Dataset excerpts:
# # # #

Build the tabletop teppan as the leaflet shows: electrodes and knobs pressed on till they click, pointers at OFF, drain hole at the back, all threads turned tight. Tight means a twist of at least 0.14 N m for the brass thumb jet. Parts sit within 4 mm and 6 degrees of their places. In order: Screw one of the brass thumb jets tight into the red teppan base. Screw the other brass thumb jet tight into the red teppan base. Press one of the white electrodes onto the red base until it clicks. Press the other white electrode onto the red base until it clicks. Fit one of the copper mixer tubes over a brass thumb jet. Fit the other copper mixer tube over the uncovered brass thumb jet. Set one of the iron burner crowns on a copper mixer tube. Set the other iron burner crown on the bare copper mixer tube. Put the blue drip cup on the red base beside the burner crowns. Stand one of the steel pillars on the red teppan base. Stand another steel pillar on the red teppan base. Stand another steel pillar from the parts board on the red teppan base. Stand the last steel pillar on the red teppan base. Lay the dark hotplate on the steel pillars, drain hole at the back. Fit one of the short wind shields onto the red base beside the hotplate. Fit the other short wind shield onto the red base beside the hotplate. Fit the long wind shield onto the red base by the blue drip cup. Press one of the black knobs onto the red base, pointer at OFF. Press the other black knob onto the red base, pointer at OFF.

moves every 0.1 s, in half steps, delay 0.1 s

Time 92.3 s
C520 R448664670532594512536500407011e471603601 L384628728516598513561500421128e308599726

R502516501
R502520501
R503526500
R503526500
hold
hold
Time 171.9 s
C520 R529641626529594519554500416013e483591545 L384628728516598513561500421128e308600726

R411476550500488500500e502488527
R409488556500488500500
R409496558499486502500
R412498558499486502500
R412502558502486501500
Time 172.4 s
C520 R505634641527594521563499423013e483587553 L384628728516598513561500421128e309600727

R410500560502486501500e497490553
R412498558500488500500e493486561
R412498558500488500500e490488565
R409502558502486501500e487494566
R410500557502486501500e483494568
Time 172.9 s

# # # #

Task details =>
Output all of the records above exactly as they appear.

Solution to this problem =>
Build the tabletop teppan as the leaflet shows: electrodes and knobs pressed on till they click, pointers at OFF, drain hole at the back, all threads turned tight. Tight means a twist of at least 0.14 N m for the brass thumb jet. Parts sit within 4 mm and 6 degrees of their places. In order: Screw one of the brass thumb jets tight into the red teppan base. Screw the other brass thumb jet tight into the red teppan base. Press one of the white electrodes onto the red base until it clicks. Press the other white electrode onto the red base until it clicks. Fit one of the copper mixer tubes over a brass thumb jet. Fit the other copper mixer tube over the uncovered brass thumb jet. Set one of the iron burner crowns on a copper mixer tube. Set the other iron burner crown on the bare copper mixer tube. Put the blue drip cup on the red base beside the burner crowns. Stand one of the steel pillars on the red teppan base. Stand another steel pillar on the red teppan base. Stand another steel pillar from the parts board on the red teppan base. Stand the last steel pillar on the red teppan base. Lay the dark hotplate on the steel pillars, drain hole at the back. Fit one of the short wind shields onto the red base beside the hotplate. Fit the other short wind shield onto the red base beside the hotplate. Fit the long wind shield onto the red base by the blue drip cup. Press one of the black knobs onto the red base, pointer at OFF. Press the other black knob onto the red base, pointer at OFF.

moves every 0.1 s, in half steps, delay 0.1 s

Time 92.3 s
C520 R448664670532594512536500407011e471603601 L384628728516598513561500421128e308599726

R502516501
R502520501
R503526500
R503526500
hold
hold
Time 171.9 s
C520 R529641626529594519554500416013e483591545 L384628728516598513561500421128e308600726

R411476550500488500500e502488527
R409488556500488500500
R409496558499486502500
R412498558499486502500
R412502558502486501500
Time 172.4 s
C520 R505634641527594521563499423013e483587553 L384628728516598513561500421128e309600727

R410500560502486501500e497490553
R412498558500488500500e493486561
R412498558500488500500e490488565
R409502558502486501500e487494566
R410500557502486501500e483494568
Time 172.9 s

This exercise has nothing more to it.